Я смотрю на него без всякого выражения, словно он меня не пугает.
— Знаешь что? Мне плевать, — хрипло говорит он более глубоким голосом. — Неважно, что ты задумала. Я просто хочу тебя трахнуть, и я всегда получаю то, что хочу. Теперь, когда ты подсадила меня, мисс Риччи, ты собираешься играть в оставшуюся часть этой игры по моим правилам. Ты хочешь, чтобы я сделал на тебя ставку? Это очевидно. Чего я не знаю, так это почему. И мне плевать. Я положил на тебя глаз с того момента, как мы впервые поздоровались. Но я хочу сначала увидеть, что там выставлено, прежде чем делать какую-либо ставку.
Боже мой… Что это, черт возьми, такое?
Краска отхлынула от моих щек, и моя кровь закипела от его слов. Его слова вернули меня в состояние Кэндис, экономки. Маленькой служанки, у которой не было хребта.
Предупреждающие колокола звенят в моем сознании, словно церковные колокола, созывают верующих на воскресную службу. То, что я вижу и слышу, — это огонь, с которым, как я знала, я играла, и я собираюсь сгореть, если не буду думать на ходу.
— Что ты имеешь в виду?
Я не могла быть более унижена, когда он протянул руку и обхватил мою левую грудь, нежно сжав ее.
— Покажи мне, сейчас. — Его глаза становятся каменными, плоскими, жесткими… опасными. — Если хочешь, чтобы я сделал ставку на тебя, дай мне посмотреть, прямо сейчас. Достань эти сиськи.
Я едва могу дышать, не говоря уже о том, чтобы скрывать свое отчаяние, а отчаяние — вот что я есть. Худшее, что я могу сделать, это позволить ему увидеть это. Я росла с кучей мальчишек, и они были не обычными мальчишками, поэтому я знаю, что не стоит делать то, что мне говорят в таких ситуациях.
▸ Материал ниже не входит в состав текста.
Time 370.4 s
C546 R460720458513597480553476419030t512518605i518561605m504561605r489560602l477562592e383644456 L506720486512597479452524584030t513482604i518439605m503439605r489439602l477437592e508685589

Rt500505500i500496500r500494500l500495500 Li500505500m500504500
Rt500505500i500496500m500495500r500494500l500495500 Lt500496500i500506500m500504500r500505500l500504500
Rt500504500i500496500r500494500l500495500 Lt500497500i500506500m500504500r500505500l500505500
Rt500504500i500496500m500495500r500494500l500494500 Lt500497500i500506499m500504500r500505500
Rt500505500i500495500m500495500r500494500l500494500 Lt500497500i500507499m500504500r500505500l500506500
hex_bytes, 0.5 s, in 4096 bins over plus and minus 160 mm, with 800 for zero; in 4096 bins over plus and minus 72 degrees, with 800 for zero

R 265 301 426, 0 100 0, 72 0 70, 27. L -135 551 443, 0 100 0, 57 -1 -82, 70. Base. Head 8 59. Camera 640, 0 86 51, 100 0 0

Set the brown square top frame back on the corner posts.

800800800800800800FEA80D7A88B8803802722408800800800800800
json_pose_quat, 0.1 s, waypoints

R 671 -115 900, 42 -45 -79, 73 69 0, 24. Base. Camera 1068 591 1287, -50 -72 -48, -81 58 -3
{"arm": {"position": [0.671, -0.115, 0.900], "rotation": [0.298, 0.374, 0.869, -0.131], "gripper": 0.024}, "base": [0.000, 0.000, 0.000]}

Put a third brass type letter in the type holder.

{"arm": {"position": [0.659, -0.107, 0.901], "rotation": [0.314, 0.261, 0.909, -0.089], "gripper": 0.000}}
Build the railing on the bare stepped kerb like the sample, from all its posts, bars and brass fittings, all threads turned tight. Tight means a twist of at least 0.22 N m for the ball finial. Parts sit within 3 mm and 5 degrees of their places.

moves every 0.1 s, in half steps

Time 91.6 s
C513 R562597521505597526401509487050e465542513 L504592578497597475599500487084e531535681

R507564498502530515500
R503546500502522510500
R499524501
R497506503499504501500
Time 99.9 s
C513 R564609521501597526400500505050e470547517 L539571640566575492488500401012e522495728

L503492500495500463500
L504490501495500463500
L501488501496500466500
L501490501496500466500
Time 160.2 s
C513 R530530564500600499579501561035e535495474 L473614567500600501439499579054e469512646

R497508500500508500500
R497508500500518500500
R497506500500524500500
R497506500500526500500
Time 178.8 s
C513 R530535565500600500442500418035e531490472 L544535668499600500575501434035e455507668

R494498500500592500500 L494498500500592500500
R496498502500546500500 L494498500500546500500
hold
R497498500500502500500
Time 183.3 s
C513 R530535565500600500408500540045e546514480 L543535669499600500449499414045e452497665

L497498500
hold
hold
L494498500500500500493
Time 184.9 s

— Нет, — отвечаю я, и шок, который заполняет его лицо, — классический. Он убирает руку с моей груди и убирает другую с моего бедра.
Я стою и смотрю на него, буквально соображая на ходу. Скажи такому человеку, как он, что он не может чего-то иметь, и он захочет этого еще больше.
— Не трудись делать ставки на меня. Очевидно, я ошиблась на твой счет. — Я делаю несколько шагов от стола, молясь, чтобы то, что я только что сделала, было правильным, и я просто не облажалась.
— Я буду делать ставки, — кричит он, и я останавливаюсь на полпути. Я смотрю на него через плечо. — Я буду делать ставки и выиграю. А потом я буду наслаждаться, наблюдая, как ты делаешь то, что тебе говорят. Я буду владеть тобой после этого аукциона, и ничто не будет для меня недосягаемым. Все ожидания и игры, ты возместишь мне этим своим прелестным ротиком на моем члене. И чего бы ты от меня ни хотела… ты будешь работать ради этого, мадемуазель.
Я не отвечаю. Я просто смотрю и ухожу.
Когда я ухожу от его пронзительных глаз, инстинкт заставляет меня бежать. Когда я дохожу до передней части дома, меня поражает вопрос, что я делаю.
Что я на самом деле делаю?
Этот человек не из моей лиги. Он был серьезен.